Marco Maria Zanin – Arzanà
Le opere di Marco Maria Zanin, come di consueto, nascono dalla riscoperta di un giacimento nascosto, di un patrimonio poco conosciuto, parte della cultura popolare di un territorio. Spesso sono piccoli musei, archivi di oggetti di uso quotidiano, che diventano la porta di accesso per accedere a un orizzonte di significati appartenenti a temporalità del passato ancora ricche di potenzialità.
Comunicato stampa
“Arzanà” è il termine che Dante nella Divina Commedia usa per l’antico Arsenale di stato Veneziano, ma è anche il nome di un’associazione non-profit, con sede a Venezia, che si occupa dello studio, del restauro e della conservazione delle imbarcazioni tradizionali della laguna di Venezia.
Le opere di Marco Maria Zanin, come di consueto, nascono dalla riscoperta di un giacimento nascosto, di un patrimonio poco conosciuto, parte della cultura popolare di un territorio. Spesso sono piccoli musei, archivi di oggetti di uso quotidiano, che diventano la porta di accesso per accedere a un orizzonte di significati appartenenti a temporalità del passato ancora ricche di potenzialità.
Dopo una fase di indagine tra diverse realtà che sono espressione di un’identità culturale veneziana lontana dagli stereotipi legati al turismo, Zanin decide di soffermarsi sulla collezione di oggetti dell’associazione Arzaná, per operarne una rilettura.
Nella mostra questi “oggetti” vengono interpretati attraverso la fotografia e la scultura facendo dialogare il loro contesto di provenienza con altri, propri di culture lontane o di un universo inesistente, immaginario, che lascia aperte associazioni volontarie: alcune forcole, i supporti della barca in cui si appoggia il remo durante la navigazione, diventano maschere e oggetti di culto; altri oggetti usati per la navigazione si trasformano in idoli totemici o assumono forme antropomorfe. Anche il modo in cui le opere vengono disposte nella mostra si allontana da quello tipico di un museo etnografico, e collide con l’universo dei reperti archeologici di popolazioni indigene.
L’operazione da un lato opera una ‘sacralizzazione’ dell’oggetto comune, dall’altro lo svuota della sua funzione per estenderne il significato, associandolo a contesti appartenenti ad altre culture e facendolo sparire come oggetto etnografico quando, attraverso una sua trasfigurazione, diventa totalmente finzionale.

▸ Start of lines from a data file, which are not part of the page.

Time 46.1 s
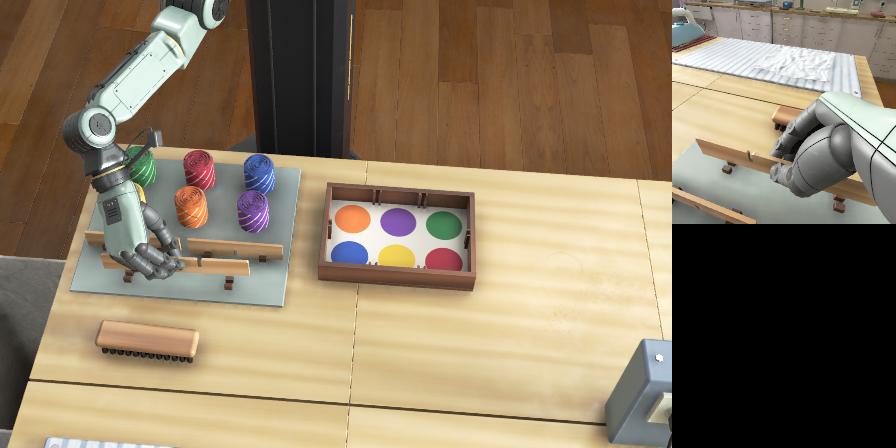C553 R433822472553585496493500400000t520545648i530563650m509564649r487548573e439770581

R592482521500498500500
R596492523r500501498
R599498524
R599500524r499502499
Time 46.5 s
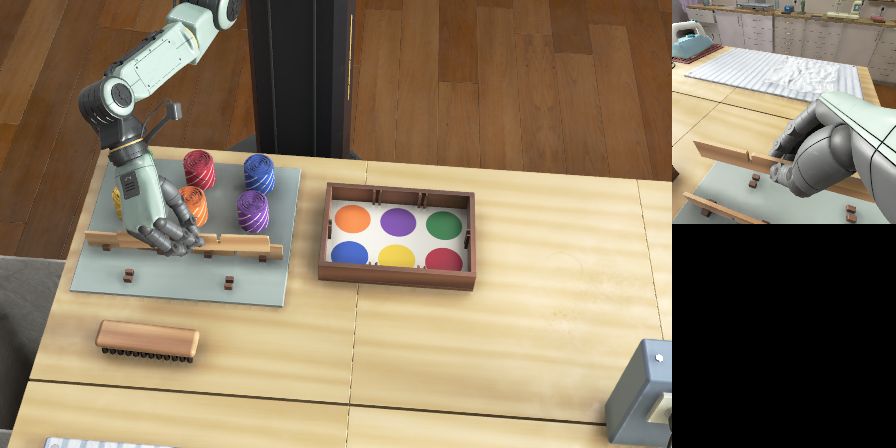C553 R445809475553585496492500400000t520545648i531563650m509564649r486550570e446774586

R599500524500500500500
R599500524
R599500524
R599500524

L’artista vuole ‘diseducare’ lo sguardo abituato a riconoscere quelli come oggetti con una determinata funzione, o come oggetti in disuso, di poco valore. La loro non riconoscibilità è il necessario momento per creare spazio dove il nostro giudizio, la nostra abitudine a classificare, ha causato una distanza tra il nostro mondo e quello di chi li ha usati e fabbricati. Una strada, paradossalmente, per avvicinarcisi di nuovo.
La mostra ha anche costituito l’opportunità per attivare delle partnership sul territorio, tra cui quella con l’Accademia delle Belle Arti di Venezia, e in generale per coinvolgere un pubblico più giovane e trasversale che ci si augura riesca a vedere con uno sguardo rinnovato anche il patrimonio che l’associazione Arzaná preserva.